Mit einer Identity-und-Access-Management-(IAM-)Standardsoftware verbessern Unternehmen die Verwaltung von Zugriffsrechten und die IT-Sicherheit. Wie so etwas praktisch aussehen könnte, zeigt dieser Auswahlprozess für ein IAM-System

5 Min. Lesezeit
Foto: ©AdobeStock/Monster-Ztudio

Mit einer Identity-und-Access-Management-(IAM-)Standardsoftware verbessern Unternehmen die Verwaltung von Zugriffsrechten und die IT-Sicherheit. Außerdem unterstützt die Software dabei, die internen und externen Compliance-Anforderungen einzuhalten. Aufgrund der vielen Anbieter sollte die Softwareauswahl aber gut geplant werden. Wie so etwas praktisch aussehen könnte, haben ein Privatunternehmen und die FOM Hochschule für Oekonomie & Management in Stuttgart gemeinsam erarbeitet.

Ein IAM-System besteht aus den zentralen Komponenten Verzeichnisdienste, Benutzerverwaltung und Zugriffsverwaltung (siehe Bild 1). Die Verzeichnisdienste stellen die Informationsquellen der Identitäten bereit. Bei diesen Daten handelt es sich um Benutzer- und Ressourceninformationen, die mit einem IAM-System synchronisiert werden können. Damit die Synchronisation schnell und konsistent durchgeführt wird, kommen Zwischenspeicher und virtuelle Verzeichnisdienste zum Einsatz. Auf diese greifen Konnektoren oder Agenten mithilfe von Zeigern zu.

Quelle: CeramTec

Bild 1: Aufbau des IAM-Systems (1)

Die Benutzerverwaltung besteht aus den Komponenten Provisionierung und Administrierung. Unter der Provisionierung versteht man die Vergabe und den Entzug von Rechten eines Kontos beziehungsweise einer Identität. Verlässt beispielsweise ein Mitarbeiter das Unternehmen, wird dessen Identität durch die Provisionierung sofort gesperrt oder gelöscht, je nachdem, wie der Unternehmensprozess definiert ist. Die Administrierung besteht aus der Delegierungsfunktion und der Self-Service-Komponente. Mit der Delegierungsfunktion können Ressourcenverantwortliche in den Prozess involviert werden, um zu entscheiden, ob gewisse Berechtigungen erteilt werden dürfen oder nicht. Die Self-Service-Komponente ermöglicht es den Nutzern, ihre eigenen Personendaten zu verwalten sowie die gewünschten Berechtigungen auf Ressourcen selbstständig zu beantragen. Die Zugriffsverwaltung ist die dritte Hauptkomponente eines IAM-Systems. Sie umfasst die Authentifizierung und Autorisierung von Identitäten. Diese dürfen nur dann auf die verbundenen Zielsysteme zugreifen, wenn die dafür notwendigen Rechte vorhanden sind. Wie es auch bei anderen Softwareprodukten üblich ist, werden IAM-Systeme sowohl als Cloud- als On-Premises-Modell angeboten.

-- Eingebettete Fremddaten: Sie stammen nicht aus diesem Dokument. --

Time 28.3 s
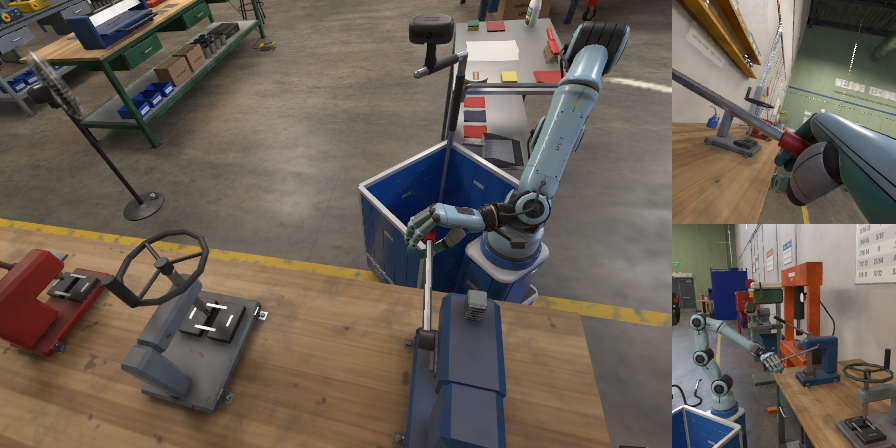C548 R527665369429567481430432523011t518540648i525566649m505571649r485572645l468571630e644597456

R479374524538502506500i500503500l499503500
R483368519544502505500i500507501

Softwarelösungen im Bereich Identity Access Management

In einer aktuellen Gartner Studie zum IAM gehören die Softwarelösungen Sailpoint Identity, Omada Identity und One Identity Manager zu den am besten bewerteten Produkten in Europa. Diese drei IAM-Lösungen werden nachfolgend kurz vorgestellt.

Sailpoint Identity: Sailpoint ist ein Softwarehersteller, der alles rund um die Verwaltung von Identitäten anbietet. Das Produkt Sailpoint Identity hat Funktionsbausteine für die Verwaltung von Identitäten sowie deren Zugriff auf die angebundenen Systeme. Hierbei werden nicht nur die lokalen Ressourcen geschützt, sondern auch Ressourcen auf extern gehosteten Cloud-Systemen. Zu den Cloud-Diensten gehören zum Beispiel Microsoft Azure, Amazon AWS und die Google Cloud. Sailpoint wirbt außerdem mit dem Einsatz künstlicher Intelligenz, um identitätsbezogene Entscheidungen und Aufgaben besser und schneller erledigen zu können.

Omada Identity: Omada ist ein Anbieter von IT-Sicherheitslösungen im IAM-Bereich. Die Lösung von Omada wird On-Premises sowie als SaaS angeboten. Omada Identity basiert auf Microsoft-Technologien und bietet vorgefertigte Schnittstellen zu anderen On-Premises-Systemen und zu Cloud-Diensten. Es gibt auch Best-Practice-Prozesse, die aus der Zusammenarbeit mit Partnerunternehmen stammen.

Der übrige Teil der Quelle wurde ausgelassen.